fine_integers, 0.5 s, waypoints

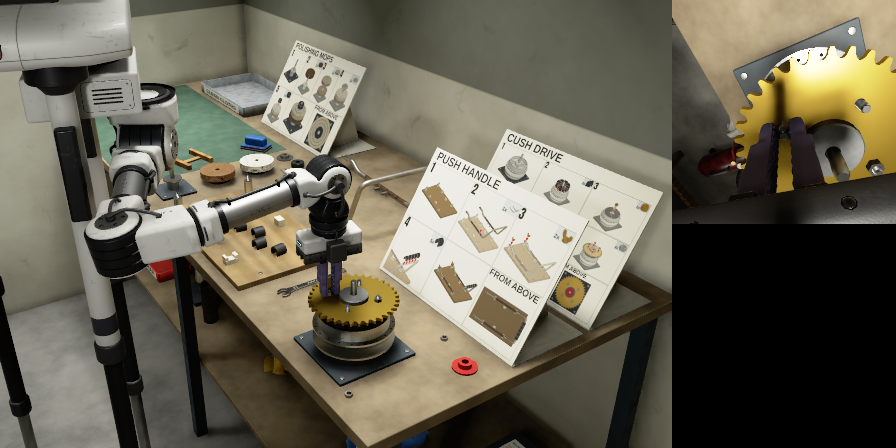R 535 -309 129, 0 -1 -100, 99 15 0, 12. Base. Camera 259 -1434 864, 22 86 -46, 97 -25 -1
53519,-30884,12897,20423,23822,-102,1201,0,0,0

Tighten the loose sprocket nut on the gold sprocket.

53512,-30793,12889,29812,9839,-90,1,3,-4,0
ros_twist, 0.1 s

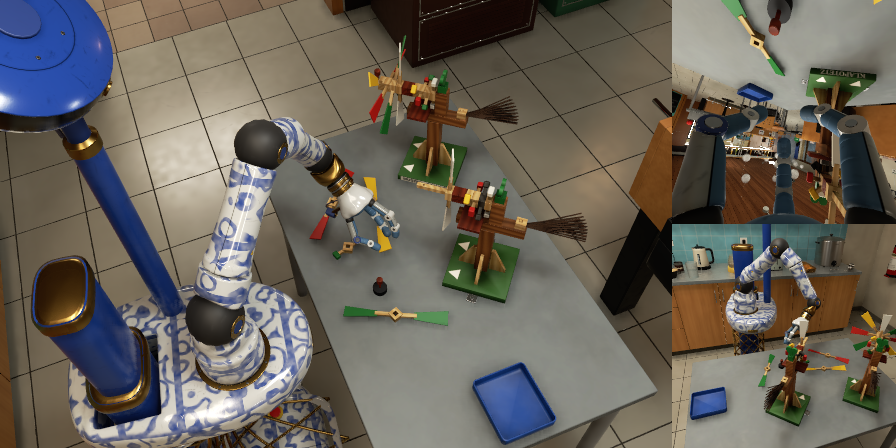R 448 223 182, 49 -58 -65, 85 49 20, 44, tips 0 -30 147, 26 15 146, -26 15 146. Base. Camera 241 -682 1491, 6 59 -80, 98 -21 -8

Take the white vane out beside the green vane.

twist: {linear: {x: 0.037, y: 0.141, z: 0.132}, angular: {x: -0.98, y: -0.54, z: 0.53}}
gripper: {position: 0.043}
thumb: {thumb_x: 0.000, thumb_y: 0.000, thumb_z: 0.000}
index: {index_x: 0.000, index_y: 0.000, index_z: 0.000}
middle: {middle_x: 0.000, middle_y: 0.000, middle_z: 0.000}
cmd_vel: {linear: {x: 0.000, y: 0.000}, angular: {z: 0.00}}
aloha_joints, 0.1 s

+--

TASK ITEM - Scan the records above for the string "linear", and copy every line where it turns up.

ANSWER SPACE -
twist: {linear: {x: 0.037, y: 0.141, z: 0.132}, angular: {x: -0.98, y: -0.54, z: 0.53}}
cmd_vel: {linear: {x: 0.000, y: 0.000}, angular: {z: 0.00}}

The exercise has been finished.